本文档是使用 kube-prometheus-stack[release-0.6] 来监控 kubernetes1.18.20,具体兼容性可以看这里:https://github.com/prometheus-operator/kube-prometheus/tree/release-0.6#kubernetes-compatibility-matrix
1 概述
1.1 在 k8s 中部署 Prometheus
监控的方法
通常在 k8s
中部署 prometheus
监控可以采用的方法有下面三种:
- 通过自定义yaml手动部署
- 通过 operator 部署
- 通过 helm chart 部署
1.2 什么是 Prometheus Operator
Prometheus Operator
的本职就是一组用户自定义的 CRD
资源以及 Controller
的实现,Prometheus Operator
负责监听这些自定义资源的变化,并且根据这些资源的定义自动化的完成如 Prometheus Server
自身以及配置的自动化管理工作。以下是 Prometheus Operator
的架构图。
1.3 我们为什么使用 Prometheus Operator?
由于 Prometheus
本身没有提供管理配置的 API
接口(尤其是管理监控目标和管理警报规则),也没有提供好用的多实例管理手段,因此这一块往往要自己写一写代码或者脚本。为了简化这类应用程序的管理复杂度,CoreOS
公司率先引入了 Operator
的概念,并切首先推出了针对在 kubernetes
下运行和管理 Etcd
的 Eted Operator
。

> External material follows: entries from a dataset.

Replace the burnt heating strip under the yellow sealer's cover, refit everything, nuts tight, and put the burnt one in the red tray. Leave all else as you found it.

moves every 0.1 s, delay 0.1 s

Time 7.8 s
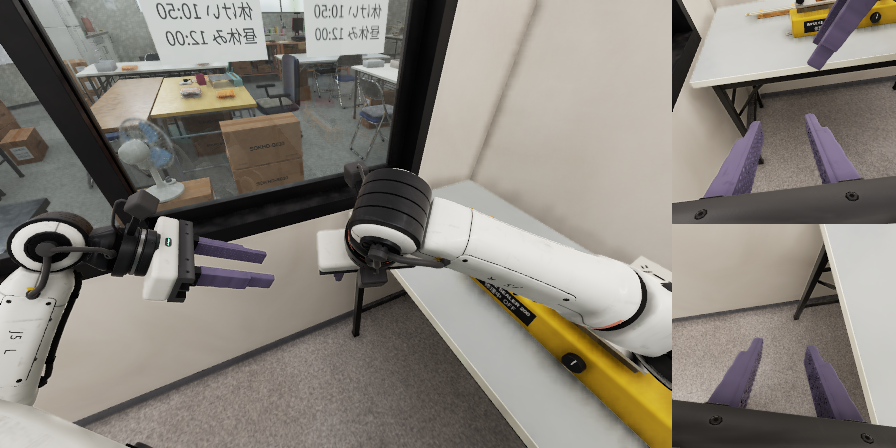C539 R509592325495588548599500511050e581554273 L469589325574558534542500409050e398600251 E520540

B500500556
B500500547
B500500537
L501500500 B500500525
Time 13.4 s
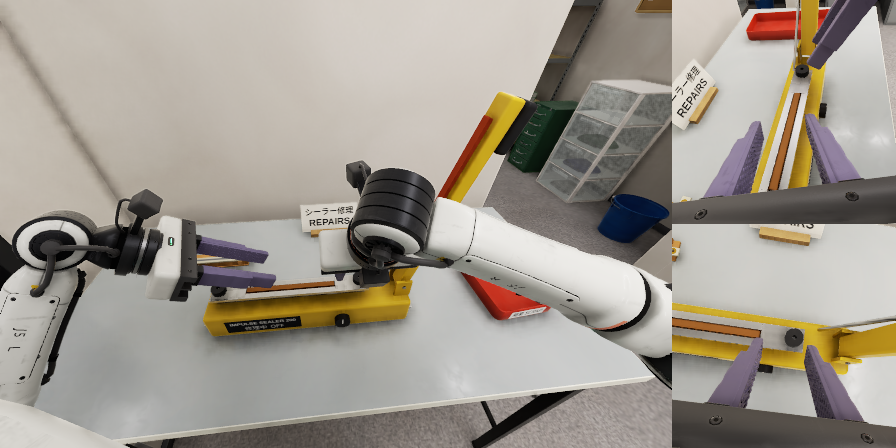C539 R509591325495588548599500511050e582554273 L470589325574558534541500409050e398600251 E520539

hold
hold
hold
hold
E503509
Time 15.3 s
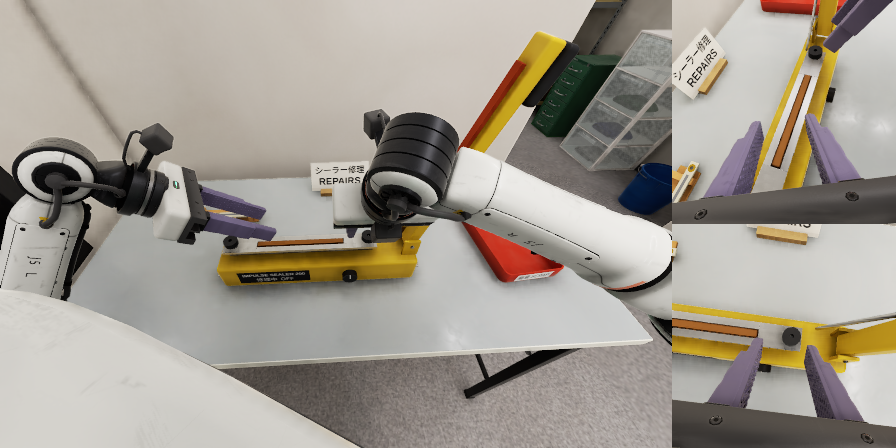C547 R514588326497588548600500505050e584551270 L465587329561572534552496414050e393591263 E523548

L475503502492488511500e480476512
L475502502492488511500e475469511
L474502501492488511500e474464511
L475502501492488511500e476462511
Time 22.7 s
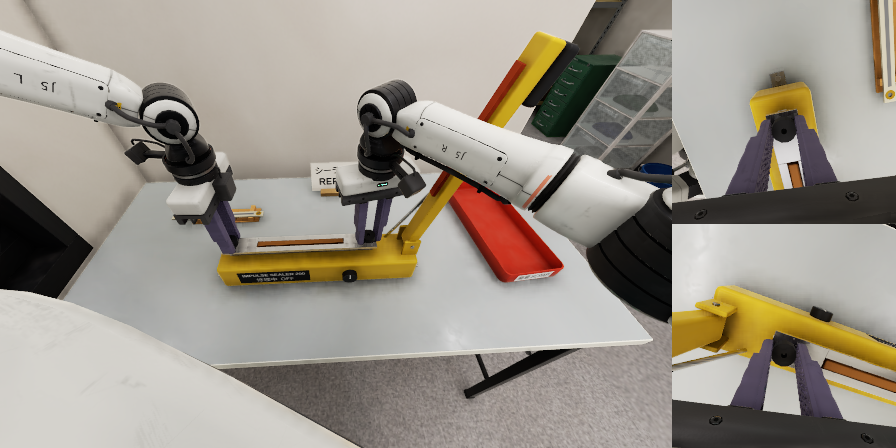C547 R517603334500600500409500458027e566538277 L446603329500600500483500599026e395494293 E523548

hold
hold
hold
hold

并随后推出了 Prometheus Operator
。
1.4 kube-prometheus 项目介绍
prometheus-operator官方地址:https://github.com/prometheus-operator/prometheus-operator
kube-prometheus官方地址:https://github.com/prometheus-operator/kube-prometheus
两个项目的关系:前者只包含了Prometheus Operator,后者既包含了Operator,又包含了Prometheus相关组件的部署及常用的Prometheus自定义监控,具体包含下面的组件
- The Prometheus Operator:创建CRD自定义的资源对象
- Highly available Prometheus:创建高可用的Prometheus
- Highly available Alertmanager:创建高可用的告警组件
- Prometheus node-exporter:创建主机的监控组件
- Prometheus Adapter for Kubernetes Metrics APIs:创建自定义监控的指标工具(例如可以通过nginx的request来进行应用的自动伸缩)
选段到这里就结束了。